In a new commentary by leaders in the field, the National Fragile X Foundation (NFXF) announced best practices for fragile X syndrome therapy development to improve the transition of treatments to human patients.
The article, “Best Practices in Fragile X Syndrome Treatment Development,” was published in Brain Sciences.
There are preclinical and some early-phase clinical trials supporting the translation of many fragile X therapies to humans. However, no definitive large-scale, placebo-controlled trials have met primary goals leading to therapeutic use indications specific to fragile X.
To address this, the NFXF developed a Clinical Trials Committee made up of Fragile X Clinical and Research Consortium (FXCRC) members, fragile X clinicians and patients, outcome measure experts in the field, and family stakeholders to assist and support fragile X treatment developments.
“As leaders and stakeholders in the field of fragile X syndrome, we recognize the importance of issuing recommendations for methodology, including study design and strategies, which can maximize potential for success for the bench-to-bedside treatment development pathway,” researchers said.
The committee emphasizes the development of preclinical animal testing models that capture key features of fragile X in humans. Along these lines, they recommend that any new treatment should be evaluated for key disease features in different domains (e.g. brain health, function, and behavior) that are directly translatable to humans. The committee also proposes that the treatment should reverse key aspects of disease in several laboratories and animal types to test reproducibility and translatability concerns.
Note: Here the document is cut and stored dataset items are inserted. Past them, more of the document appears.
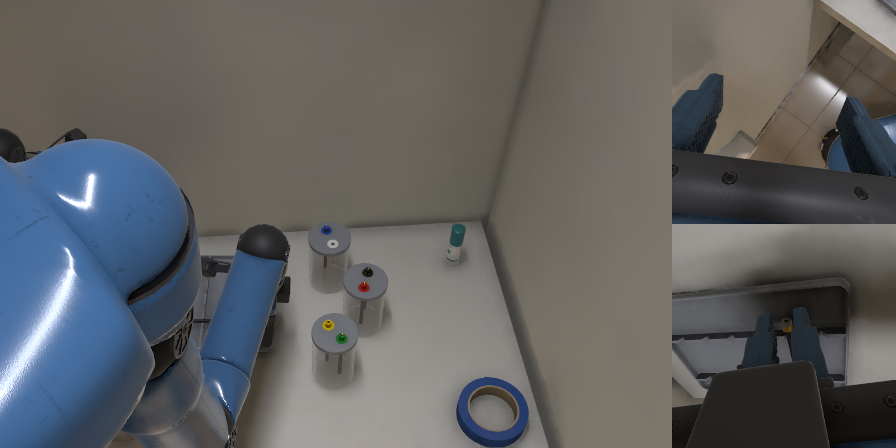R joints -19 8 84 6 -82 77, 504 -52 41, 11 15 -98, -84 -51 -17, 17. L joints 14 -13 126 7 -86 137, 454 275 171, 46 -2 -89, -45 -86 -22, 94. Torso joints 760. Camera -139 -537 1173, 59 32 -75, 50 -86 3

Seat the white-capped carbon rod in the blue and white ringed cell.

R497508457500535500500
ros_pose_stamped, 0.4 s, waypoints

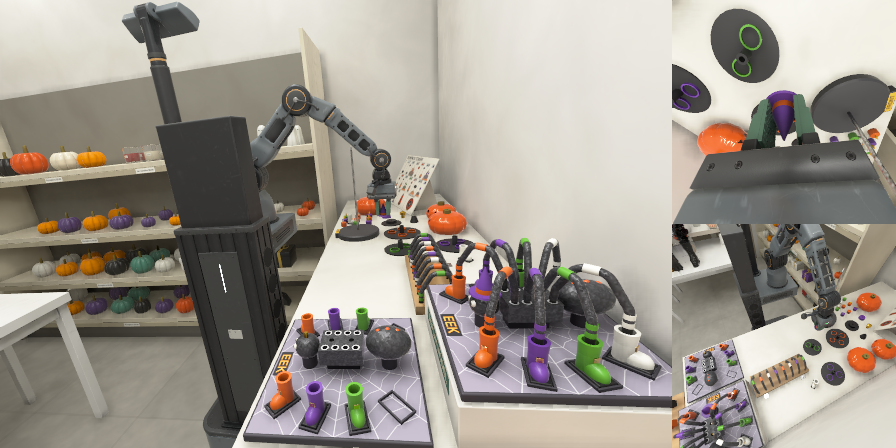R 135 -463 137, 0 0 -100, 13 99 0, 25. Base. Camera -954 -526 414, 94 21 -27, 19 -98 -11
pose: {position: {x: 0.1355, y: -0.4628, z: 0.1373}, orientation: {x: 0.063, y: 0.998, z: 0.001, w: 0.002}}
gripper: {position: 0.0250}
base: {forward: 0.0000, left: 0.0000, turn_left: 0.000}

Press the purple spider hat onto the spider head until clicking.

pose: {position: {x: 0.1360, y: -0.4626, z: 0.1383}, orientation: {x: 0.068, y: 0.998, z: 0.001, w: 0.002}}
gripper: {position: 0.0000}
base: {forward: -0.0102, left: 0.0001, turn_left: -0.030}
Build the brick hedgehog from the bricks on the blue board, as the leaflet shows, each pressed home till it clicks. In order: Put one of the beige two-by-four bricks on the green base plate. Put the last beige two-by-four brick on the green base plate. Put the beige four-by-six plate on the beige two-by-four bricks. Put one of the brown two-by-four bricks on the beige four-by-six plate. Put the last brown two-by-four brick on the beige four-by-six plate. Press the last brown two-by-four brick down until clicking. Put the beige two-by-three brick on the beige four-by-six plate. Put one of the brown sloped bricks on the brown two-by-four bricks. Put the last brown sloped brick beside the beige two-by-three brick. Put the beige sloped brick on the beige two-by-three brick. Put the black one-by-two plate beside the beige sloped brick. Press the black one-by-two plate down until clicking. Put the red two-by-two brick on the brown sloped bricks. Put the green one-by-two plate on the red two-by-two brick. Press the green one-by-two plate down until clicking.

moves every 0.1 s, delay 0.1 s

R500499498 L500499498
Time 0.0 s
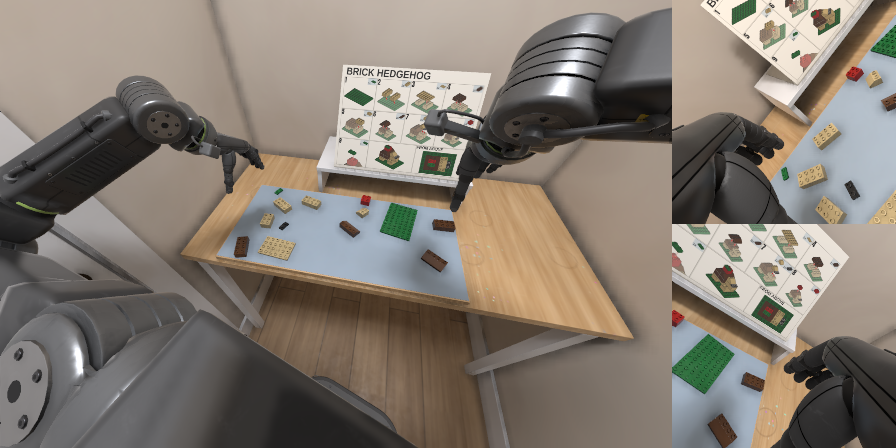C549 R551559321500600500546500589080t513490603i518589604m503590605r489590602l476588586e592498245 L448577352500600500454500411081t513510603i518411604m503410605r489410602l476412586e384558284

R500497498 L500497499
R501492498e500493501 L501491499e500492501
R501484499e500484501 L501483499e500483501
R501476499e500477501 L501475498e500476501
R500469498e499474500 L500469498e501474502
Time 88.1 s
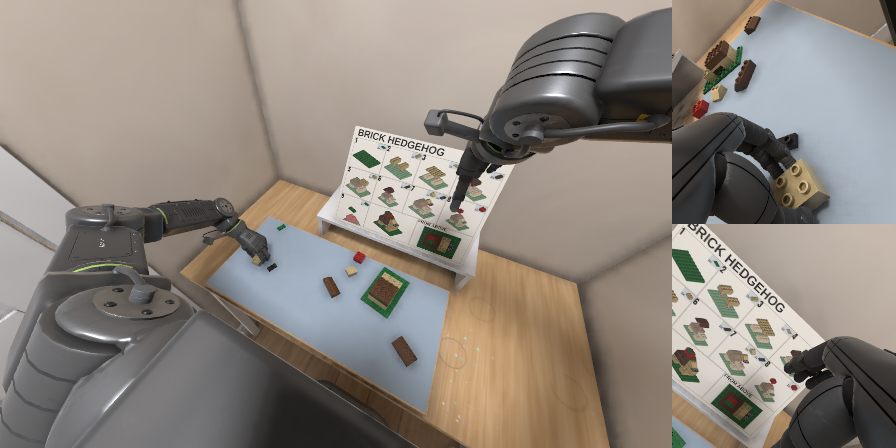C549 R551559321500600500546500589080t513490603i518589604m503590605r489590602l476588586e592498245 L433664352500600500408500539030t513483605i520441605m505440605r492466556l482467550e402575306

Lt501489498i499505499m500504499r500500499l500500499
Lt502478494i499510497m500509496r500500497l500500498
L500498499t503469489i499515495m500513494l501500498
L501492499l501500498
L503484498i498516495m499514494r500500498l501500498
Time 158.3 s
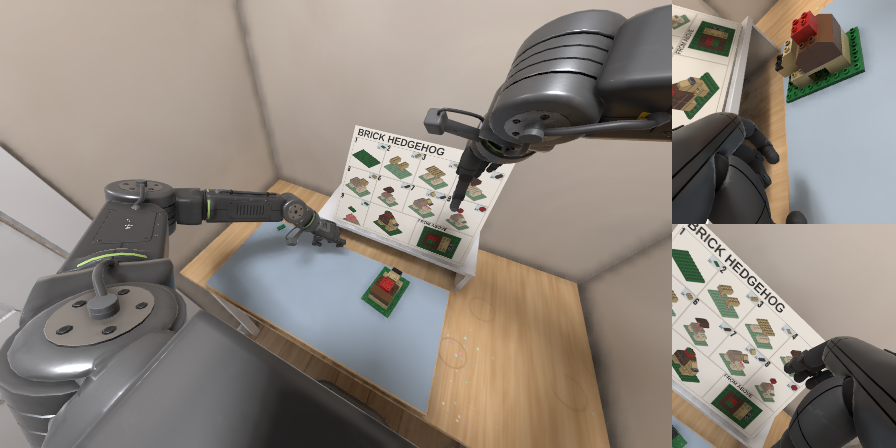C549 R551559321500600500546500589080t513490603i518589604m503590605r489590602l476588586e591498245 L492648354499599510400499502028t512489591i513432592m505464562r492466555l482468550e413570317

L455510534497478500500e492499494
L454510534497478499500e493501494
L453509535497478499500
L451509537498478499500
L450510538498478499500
Considering that mouse or other animal models provide evidence of treatment adequacy but not specific outcomes, the committee proposes testing cells directly from individuals with fragile X. However, this intriguing new approach does not extend to testing behavioral changes. Ultimately, they recommend a combination of animal and human studies that address key translatable disease features.
They also recommend how to best detect treatment responses. Fragile X syndrome patients present a range of mutations, symptoms, and responses to treatment, and each of these factors can obscure measures of treatment outcomes. They propose that use of biomarkers such as electroencephalography (EEG) findings or responses in induced pluripotent stem cells (iPSC)-derived neuronal cell cultures may be able to identify potential treatment responses for specific individuals with fragile X. This would also aid in the stratification and selection of subjects for future clinical trials.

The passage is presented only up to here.